Open nightmarebug opened 1 year ago
I'm investigating a similar situation with my servers (PHP 7.4, CentOS 7).
I noticed that when elastic apm agent php is installed and enabled, several connections keep open on MySQL with the Sleep state. Sometimes, the connections ends with 0 (zero) time. But, sometimes, the connections keeps open until wait_timeout is reached.
If I uninstall the elastic apm agent, none Sleeping connections will appear, as usual.
Of course, we can tune "wait_timeout" to workaround this, but I'm curious if is expected to have such Sleeping connections on MySQL when apm agent is enabled, or not.
Also experiencing on php 8.1 and alpine base image.

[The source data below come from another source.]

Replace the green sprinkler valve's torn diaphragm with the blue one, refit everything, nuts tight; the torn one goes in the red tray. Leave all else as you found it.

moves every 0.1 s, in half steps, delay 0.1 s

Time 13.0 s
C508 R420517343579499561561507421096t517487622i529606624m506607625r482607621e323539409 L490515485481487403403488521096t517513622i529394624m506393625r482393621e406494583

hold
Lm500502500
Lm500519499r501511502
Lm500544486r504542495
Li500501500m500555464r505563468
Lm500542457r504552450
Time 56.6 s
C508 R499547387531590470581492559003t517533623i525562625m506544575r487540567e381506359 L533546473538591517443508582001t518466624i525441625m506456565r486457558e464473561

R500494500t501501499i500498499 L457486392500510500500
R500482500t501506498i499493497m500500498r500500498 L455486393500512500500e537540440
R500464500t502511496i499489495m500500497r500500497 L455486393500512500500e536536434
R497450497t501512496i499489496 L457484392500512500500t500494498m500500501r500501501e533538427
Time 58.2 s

CPU seems to be from an increase in spans from wordpress, but it might be something else. Spans have gone way up, but limiting spans and stack traces hasn't resolved the issue.
Adding an image from using phpspy and a minimalist wordpress setup, you can see under load testing APM is responsible for almost all CPU usage
When using a comparison between 1.9.1 and 1.8.4, Elastic\Apm\Impl\AutoInstrument\PhpPartFacade::callAndSwallowThrowable showed a massive increase in CPU usage. 1.9.1 used 92% /1.88 CPU hours in the same amount of time that 1.8.4 used 11.11% of the CPU/.22 CPU hours.
Means 1.8.4 have less cpu usage
My team has reported this issue as well when moving to 1.9.0 (php 8.1 and alpine base image). They have regressed to 1.8.4 until this is resolved.
@nightmarebug @6fears7 @bck01215
Could you please try the latest release v1.12.0 and if the agent still cause CPU increase please try setting ast_process_enabled
configuration option (ELASTIC_APM_AST_PROCESS_ENABLED
environment variable or elastic_apm.ast_process_enabled
php.ini option) to false
.
Setting the ELASTIC_APM_AST_PROCESS_ENABLED
to false
did reduce the CPU usage notably.
Before: Total of 61% usage in a CPU frame
After: Total of 34% usage in a CPU frame.
Hi @6fears7 Thank you testing the last suggestion. Regarding the remaining CPU overhead it seems to be related to spans created by MySQLi instrumentation. Could you please check the effect on CPU if:
span_stack_trace_min_duration
option is set to something like 100ms
disable_instrumentations
option is set to MySQLi
@SergeyKleyman
Roughly 20% CPU utilization in the frame.
@6fears7 Thank you for the feedback.
Could you please provide for comparison the flame graph without the agent (for example with elastic_apm
extension commented out in php.ini)?
Also is 20% CPU utilization you mentioned above inline with your expectations?
With agent disabled.
After seeing 20% utilization, I decided to regress back to 1.8.4 with all the same configs set that we've discussed above. 10% utilization.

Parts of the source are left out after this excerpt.